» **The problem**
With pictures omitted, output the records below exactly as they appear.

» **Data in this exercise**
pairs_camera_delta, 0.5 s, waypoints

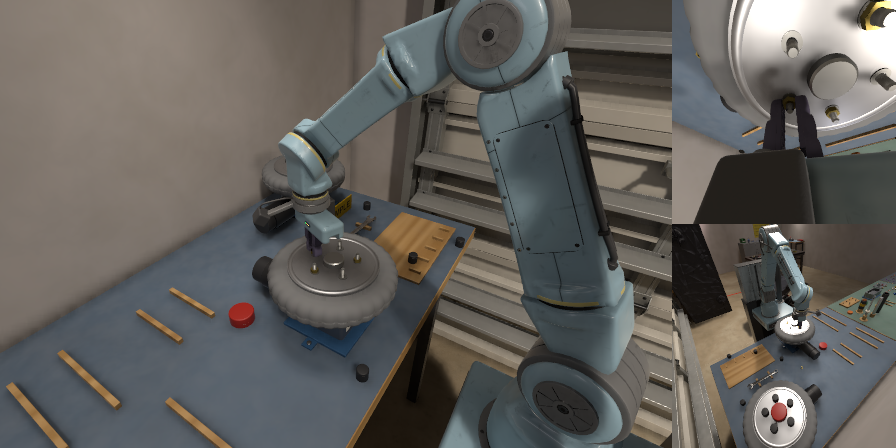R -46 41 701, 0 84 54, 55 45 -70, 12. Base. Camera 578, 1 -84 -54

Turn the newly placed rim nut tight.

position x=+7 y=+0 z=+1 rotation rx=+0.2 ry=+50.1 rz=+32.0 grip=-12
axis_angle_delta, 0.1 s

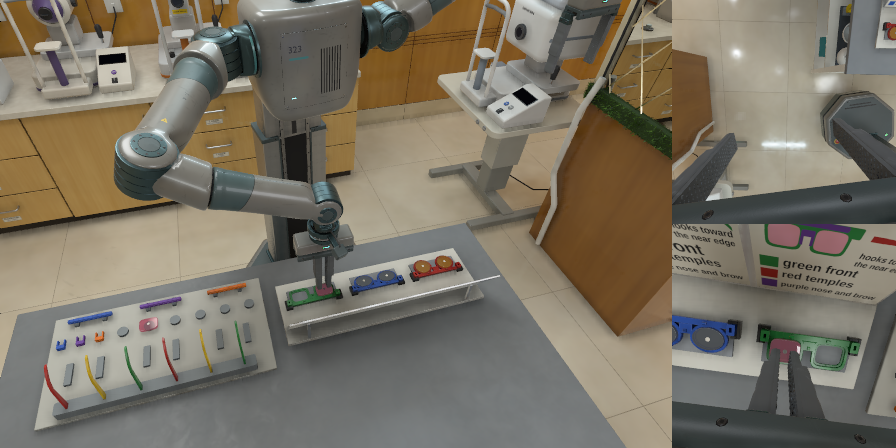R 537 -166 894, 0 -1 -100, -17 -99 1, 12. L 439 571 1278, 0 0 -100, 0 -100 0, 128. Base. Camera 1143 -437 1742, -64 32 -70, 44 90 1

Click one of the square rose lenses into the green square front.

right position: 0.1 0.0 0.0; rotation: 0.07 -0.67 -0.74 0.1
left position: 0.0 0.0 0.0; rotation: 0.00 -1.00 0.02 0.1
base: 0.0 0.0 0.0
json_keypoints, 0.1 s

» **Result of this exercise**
pairs_camera_delta, 0.5 s, waypoints

R -46 41 701, 0 84 54, 55 45 -70, 12. Base. Camera 578, 1 -84 -54

Turn the newly placed rim nut tight.

position x=+7 y=+0 z=+1 rotation rx=+0.2 ry=+50.1 rz=+32.0 grip=-12
axis_angle_delta, 0.1 s

R 537 -166 894, 0 -1 -100, -17 -99 1, 12. L 439 571 1278, 0 0 -100, 0 -100 0, 128. Base. Camera 1143 -437 1742, -64 32 -70, 44 90 1

Click one of the square rose lenses into the green square front.

right position: 0.1 0.0 0.0; rotation: 0.07 -0.67 -0.74 0.1
left position: 0.0 0.0 0.0; rotation: 0.00 -1.00 0.02 0.1
base: 0.0 0.0 0.0
json_keypoints, 0.1 s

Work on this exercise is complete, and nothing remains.